Previous studies have found similar portrayals, including interest-driven misrepresentations, problematic. Das et al. (2022), Ehmer and Kothari (2021), Wani (2022), Kironska and Peng (2021), and R. Lee (2019) identified that the media is more inclined to describe Rohingyas negatively. Initially, our sentiment scores and trends support these findings. Specifically, the findings of Das et al. (2022) in the context of Bangladesh, Ehmer and Kothari (2021) in Malaysia, and Wani (2022) in India pointed out negative attitudes of these countries’ media toward the Rohingya, which align with our results.
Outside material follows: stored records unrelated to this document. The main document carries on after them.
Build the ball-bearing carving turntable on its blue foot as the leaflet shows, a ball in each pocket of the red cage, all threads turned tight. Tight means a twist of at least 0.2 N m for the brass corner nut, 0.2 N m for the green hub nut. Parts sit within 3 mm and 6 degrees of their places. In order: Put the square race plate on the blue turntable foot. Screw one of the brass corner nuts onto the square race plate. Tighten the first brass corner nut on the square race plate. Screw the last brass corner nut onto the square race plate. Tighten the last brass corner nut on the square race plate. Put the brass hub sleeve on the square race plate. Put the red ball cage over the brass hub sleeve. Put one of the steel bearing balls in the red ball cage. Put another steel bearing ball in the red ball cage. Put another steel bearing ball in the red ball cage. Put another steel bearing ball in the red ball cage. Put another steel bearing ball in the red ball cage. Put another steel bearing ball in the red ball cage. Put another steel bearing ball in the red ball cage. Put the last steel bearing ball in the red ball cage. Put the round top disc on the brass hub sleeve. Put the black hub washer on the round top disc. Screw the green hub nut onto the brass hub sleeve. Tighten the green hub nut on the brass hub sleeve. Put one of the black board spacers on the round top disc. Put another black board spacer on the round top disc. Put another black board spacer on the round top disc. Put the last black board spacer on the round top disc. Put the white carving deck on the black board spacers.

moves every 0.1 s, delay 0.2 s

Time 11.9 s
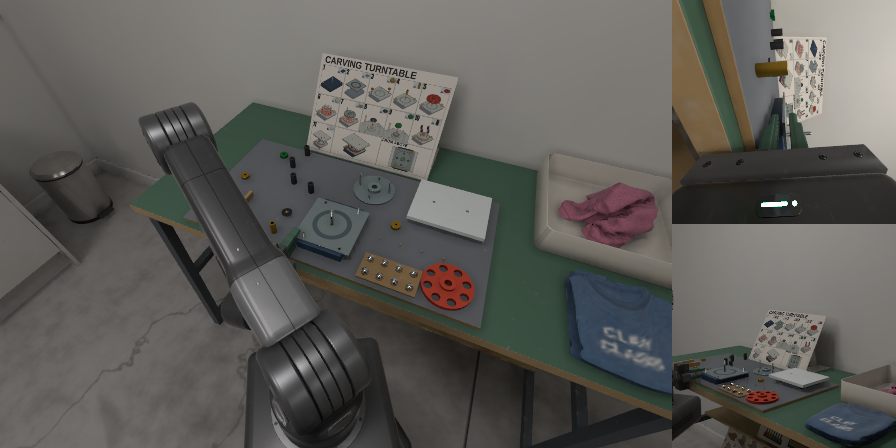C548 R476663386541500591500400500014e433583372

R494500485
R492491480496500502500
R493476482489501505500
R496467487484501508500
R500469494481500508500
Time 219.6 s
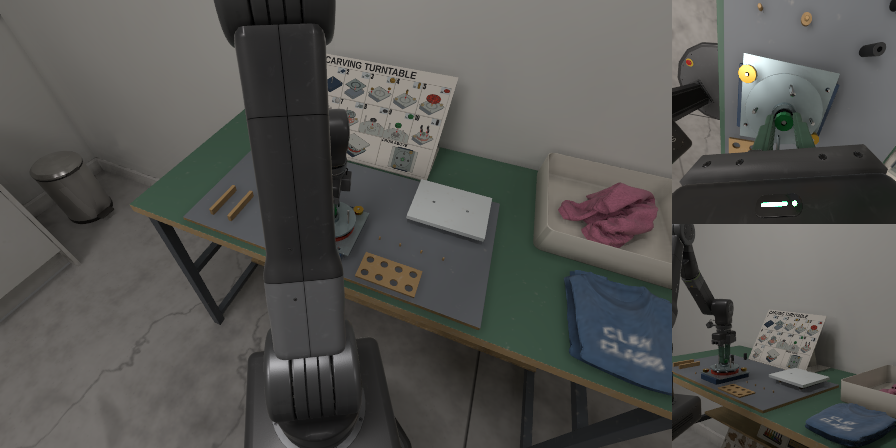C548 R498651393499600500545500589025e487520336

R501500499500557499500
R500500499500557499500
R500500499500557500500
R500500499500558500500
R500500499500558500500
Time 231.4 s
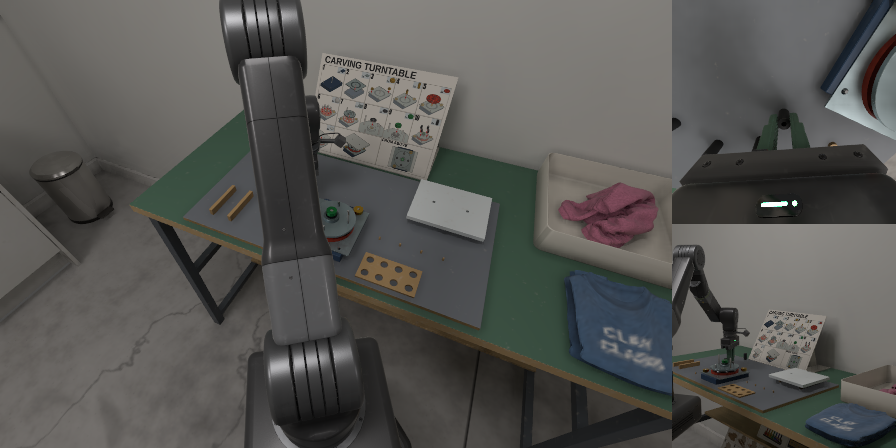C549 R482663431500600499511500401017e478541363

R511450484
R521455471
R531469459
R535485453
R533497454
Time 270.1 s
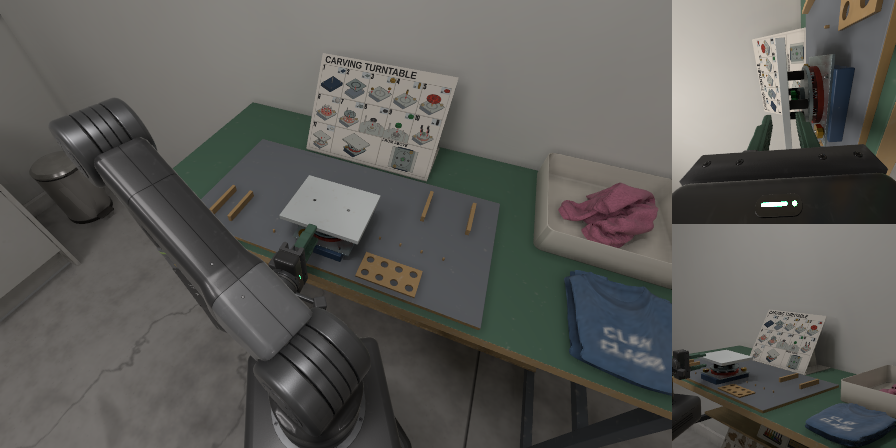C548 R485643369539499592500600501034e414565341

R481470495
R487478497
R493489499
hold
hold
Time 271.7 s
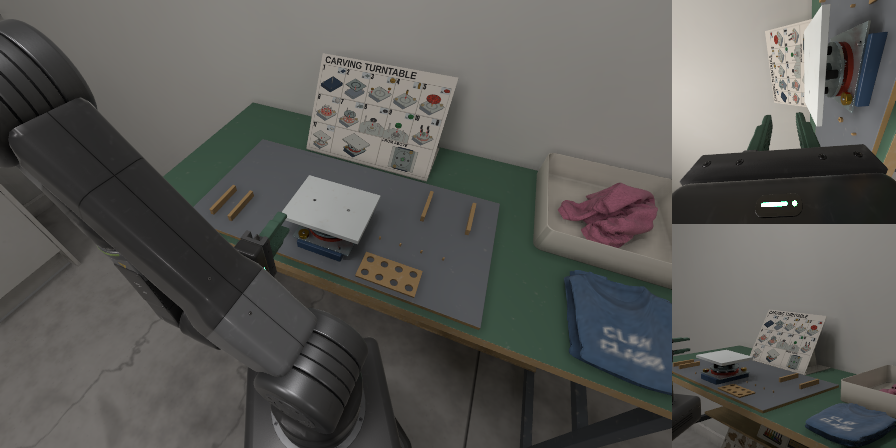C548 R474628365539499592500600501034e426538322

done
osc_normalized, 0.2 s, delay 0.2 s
However, our findings indicate that media in these countries exhibit lower negative sentiments than other countries, an observation absent in previous single-country-focused studies.
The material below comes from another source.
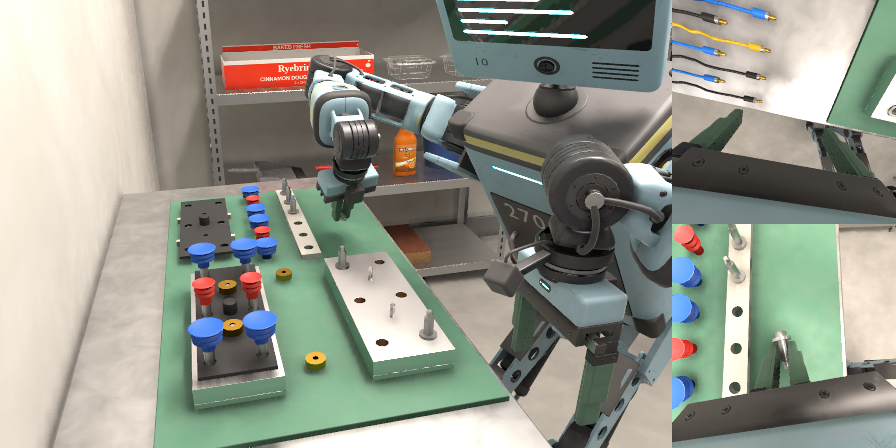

Second, while sometimes negative sentiment may imply a negative portrayal of the Rohingya, through close reading, we found instances where news media have featured their plight using strong language, such as killings, genocide, torturing, and expatriating. For example, media in Muslim countries like the Saudi Gazette and Al Jazeera have published several stories depicting the Rohingyas’ humanitarian situations and crises, including state-organized persecution, cleansing, and displacement. Al Jazeera published news in September 2016 with the headline “Persecution path: Following Myanmar’s fleeing Rohingya,” describing the continuous plight of the Rohingyas. Still, our sentiment score identified it as negative. We found some instances of such inconsistencies in our dataset. Automated sentiment analysis using machine learning is not yet fully operationalized to detect the content’s context accurately and attribute proper sentiments accordingly, which is a major limitation of this type of analysis. To address this, we complemented our automated insights with manual qualitative analysis to minimize misleading inferences. Nonetheless, we caution against overgeneralizing some of our findings without further validation.
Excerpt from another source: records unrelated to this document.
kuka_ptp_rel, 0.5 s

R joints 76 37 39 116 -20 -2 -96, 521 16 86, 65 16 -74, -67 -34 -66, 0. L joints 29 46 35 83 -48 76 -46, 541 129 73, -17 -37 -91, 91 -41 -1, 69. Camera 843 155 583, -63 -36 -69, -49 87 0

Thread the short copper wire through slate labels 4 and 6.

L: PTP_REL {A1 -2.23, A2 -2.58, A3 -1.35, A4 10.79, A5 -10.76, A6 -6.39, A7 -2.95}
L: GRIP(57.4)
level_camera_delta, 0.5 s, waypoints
Our findings indicate significant variation in news sentiments and their changing patterns in the selected countries, highlighting the media’s differential representations of Rohingya issues. Since previous studies lack longitudinal insights into these representations, it is difficult for us to compare and contrast them directly with our findings. However, our research offers a fresh perspective on understanding and assessing the journalistic portrayal of humanitarian topics over time.
Apart from the substantial variation in news sentiments, we found that some pairs of news media exhibit similar sentiment patterns. The larger cluster includes Bangladesh, China, Malaysia, Saudi Arabia, and Turkey, while the smaller cluster includes Pakistan, Qatar, the UK, and the US, with India connecting both clusters. This finding is complex to explain as both clusters consist of countries with diverse hosting, political, religious, and regional contexts. Hallin and Mancini’s (2004) theory may partially explain this trend. According to the concept, the larger cluster combines elements of the Polarized Pluralist (e.g., China) and Democratic Corporatist (e.g., Malaysia) models of media, where political influence on media behavior is significant but varies in intensity and form.
In contrast, the smaller cluster aligns more with the Liberal Model (e.g., the US), where market forces and sensationalism might drive more consistently negative coverage. It still leaves many concerns unresolved. For example, India bridged the two clusters: how should we define its media system? Both clusters contain mixed media models from different political systems, going beyond the authoritarian vs. liberal or democratic vs. non-democratic binaries (Siebert et al. 1956). It appears that the media agenda, the media and the country’s multifaceted relations (e.g., geographic, economic, diplomatic, cultural, religious) to the crisis, global political and public sentiment, and temporality of the events may have impacts on the media’s behavior (Shujen Wang 1992; Wu 2000), which we found difficult to explain with both Hallin and Mancini’s (2004) and Siebert et al.’s (1956) theories. Further research and novel frameworks are required to explain and substantiate these issues.
Regarding comparative sentiments across countries, we found contradictory insights from previous studies. For example, Rhaman (2023) identified dissimilarities in news sentiments between India and China regarding Rohingya coverage, whereas our findings indicate similar sentiment patterns. Similarly, Irom et al. (2022) found that Bangladesh, Pakistan, Canada, and the US framed the Rohingya issues similarly. While our findings align to some extent with the observation that news sentiments in these countries are inherently negative, they do not provide insights into framing these issues. However, sentiment is an important element of news framing (Burscher et al. 2016), suggesting that further framing analysis could complement our sentiment analysis and provide a more comprehensive understanding of media representation of Rohingya issues.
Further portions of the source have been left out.